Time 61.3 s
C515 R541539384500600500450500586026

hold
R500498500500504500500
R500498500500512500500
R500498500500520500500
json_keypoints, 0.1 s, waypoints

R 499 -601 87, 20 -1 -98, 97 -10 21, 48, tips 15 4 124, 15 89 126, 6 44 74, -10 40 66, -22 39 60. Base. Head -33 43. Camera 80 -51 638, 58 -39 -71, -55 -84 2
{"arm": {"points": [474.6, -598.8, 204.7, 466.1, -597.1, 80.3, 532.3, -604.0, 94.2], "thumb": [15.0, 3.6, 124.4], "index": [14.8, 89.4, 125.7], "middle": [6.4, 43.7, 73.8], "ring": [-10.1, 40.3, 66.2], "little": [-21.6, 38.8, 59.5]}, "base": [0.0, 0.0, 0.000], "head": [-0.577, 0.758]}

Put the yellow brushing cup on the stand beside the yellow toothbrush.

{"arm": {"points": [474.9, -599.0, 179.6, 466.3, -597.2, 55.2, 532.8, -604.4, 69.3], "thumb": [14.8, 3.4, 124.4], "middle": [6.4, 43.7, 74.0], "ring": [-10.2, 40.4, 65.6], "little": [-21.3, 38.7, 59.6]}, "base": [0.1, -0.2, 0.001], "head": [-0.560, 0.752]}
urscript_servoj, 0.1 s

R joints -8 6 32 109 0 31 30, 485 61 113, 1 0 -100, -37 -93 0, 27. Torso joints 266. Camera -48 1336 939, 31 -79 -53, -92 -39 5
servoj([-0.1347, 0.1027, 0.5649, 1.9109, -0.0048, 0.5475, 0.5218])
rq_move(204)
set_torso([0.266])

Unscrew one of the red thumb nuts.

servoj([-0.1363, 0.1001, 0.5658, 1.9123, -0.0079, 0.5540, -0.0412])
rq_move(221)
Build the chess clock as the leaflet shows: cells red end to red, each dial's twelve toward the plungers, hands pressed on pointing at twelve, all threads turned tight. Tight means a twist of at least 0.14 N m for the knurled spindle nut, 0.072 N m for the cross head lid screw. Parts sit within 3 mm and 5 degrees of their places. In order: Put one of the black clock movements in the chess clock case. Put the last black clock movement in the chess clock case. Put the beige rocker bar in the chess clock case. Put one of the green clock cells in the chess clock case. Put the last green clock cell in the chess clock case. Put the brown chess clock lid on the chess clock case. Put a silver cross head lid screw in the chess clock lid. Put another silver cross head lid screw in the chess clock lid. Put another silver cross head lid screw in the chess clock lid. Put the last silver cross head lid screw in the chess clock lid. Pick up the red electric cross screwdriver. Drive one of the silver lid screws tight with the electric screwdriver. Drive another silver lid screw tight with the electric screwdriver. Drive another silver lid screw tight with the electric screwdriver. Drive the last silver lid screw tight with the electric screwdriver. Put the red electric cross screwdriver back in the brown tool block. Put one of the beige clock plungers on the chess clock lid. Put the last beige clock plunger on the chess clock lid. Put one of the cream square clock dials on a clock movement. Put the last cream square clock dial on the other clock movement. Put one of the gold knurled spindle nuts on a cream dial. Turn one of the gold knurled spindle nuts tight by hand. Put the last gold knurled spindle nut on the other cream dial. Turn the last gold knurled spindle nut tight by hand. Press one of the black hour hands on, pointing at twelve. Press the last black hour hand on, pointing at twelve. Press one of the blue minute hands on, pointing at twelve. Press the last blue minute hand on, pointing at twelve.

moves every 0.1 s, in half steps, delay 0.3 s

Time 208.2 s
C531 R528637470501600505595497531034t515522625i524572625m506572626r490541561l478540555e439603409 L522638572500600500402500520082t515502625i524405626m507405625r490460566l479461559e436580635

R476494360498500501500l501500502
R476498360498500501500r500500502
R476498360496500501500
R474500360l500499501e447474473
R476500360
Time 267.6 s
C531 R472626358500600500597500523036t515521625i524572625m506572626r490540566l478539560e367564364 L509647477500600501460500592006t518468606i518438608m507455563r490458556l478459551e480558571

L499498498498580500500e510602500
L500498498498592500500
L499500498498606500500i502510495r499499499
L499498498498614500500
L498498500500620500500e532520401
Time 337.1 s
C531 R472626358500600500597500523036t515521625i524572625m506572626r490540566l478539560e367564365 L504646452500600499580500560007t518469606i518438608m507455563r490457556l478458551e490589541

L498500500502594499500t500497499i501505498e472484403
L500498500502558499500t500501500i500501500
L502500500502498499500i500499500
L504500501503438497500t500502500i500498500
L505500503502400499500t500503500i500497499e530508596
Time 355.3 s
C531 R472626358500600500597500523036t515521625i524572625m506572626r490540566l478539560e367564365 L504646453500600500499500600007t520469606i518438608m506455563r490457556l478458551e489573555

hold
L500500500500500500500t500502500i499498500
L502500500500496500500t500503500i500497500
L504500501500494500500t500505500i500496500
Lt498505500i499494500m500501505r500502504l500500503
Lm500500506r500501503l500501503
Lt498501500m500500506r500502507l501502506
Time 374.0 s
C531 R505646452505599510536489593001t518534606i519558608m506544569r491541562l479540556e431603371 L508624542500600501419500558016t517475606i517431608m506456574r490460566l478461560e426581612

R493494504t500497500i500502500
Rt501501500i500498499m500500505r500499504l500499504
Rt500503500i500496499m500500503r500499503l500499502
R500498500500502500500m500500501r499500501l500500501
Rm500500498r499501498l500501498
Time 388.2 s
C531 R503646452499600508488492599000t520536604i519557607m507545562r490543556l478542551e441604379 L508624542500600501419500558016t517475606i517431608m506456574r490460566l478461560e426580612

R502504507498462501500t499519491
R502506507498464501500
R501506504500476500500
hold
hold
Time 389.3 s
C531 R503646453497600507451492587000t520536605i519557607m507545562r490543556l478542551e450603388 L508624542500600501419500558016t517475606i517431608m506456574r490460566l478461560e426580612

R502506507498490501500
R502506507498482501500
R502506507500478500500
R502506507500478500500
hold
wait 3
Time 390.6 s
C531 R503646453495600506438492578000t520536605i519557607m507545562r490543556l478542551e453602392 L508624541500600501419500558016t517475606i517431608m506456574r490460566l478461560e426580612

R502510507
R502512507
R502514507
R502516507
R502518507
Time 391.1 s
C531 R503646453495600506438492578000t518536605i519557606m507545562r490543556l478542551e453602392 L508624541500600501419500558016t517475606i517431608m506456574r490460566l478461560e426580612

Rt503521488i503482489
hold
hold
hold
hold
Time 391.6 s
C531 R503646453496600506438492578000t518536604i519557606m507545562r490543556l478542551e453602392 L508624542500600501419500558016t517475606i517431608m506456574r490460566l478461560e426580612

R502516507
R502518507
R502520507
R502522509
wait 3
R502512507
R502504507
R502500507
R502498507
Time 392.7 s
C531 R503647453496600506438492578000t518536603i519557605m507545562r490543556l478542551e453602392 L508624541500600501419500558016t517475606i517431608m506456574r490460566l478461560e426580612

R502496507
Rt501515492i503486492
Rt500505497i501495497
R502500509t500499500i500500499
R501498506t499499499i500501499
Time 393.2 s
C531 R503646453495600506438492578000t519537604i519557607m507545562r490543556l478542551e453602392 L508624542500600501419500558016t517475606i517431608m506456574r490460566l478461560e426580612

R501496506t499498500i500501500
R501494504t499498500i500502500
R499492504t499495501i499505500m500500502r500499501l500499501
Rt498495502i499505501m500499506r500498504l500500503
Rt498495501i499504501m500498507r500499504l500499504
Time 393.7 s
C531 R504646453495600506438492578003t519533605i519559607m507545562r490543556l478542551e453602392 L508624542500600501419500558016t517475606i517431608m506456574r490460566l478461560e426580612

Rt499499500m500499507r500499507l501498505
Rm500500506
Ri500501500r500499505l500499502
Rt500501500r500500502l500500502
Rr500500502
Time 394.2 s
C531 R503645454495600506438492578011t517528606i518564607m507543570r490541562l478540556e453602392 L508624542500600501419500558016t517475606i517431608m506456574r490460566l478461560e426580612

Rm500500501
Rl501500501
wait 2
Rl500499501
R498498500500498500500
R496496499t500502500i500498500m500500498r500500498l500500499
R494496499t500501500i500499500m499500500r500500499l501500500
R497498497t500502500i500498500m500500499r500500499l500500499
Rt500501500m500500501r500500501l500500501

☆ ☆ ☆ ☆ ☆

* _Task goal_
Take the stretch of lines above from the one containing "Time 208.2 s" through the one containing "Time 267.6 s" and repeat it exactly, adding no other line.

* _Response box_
Time 208.2 s
C531 R528637470501600505595497531034t515522625i524572625m506572626r490541561l478540555e439603409 L522638572500600500402500520082t515502625i524405626m507405625r490460566l479461559e436580635

R476494360498500501500l501500502
R476498360498500501500r500500502
R476498360496500501500
R474500360l500499501e447474473
R476500360
Time 267.6 s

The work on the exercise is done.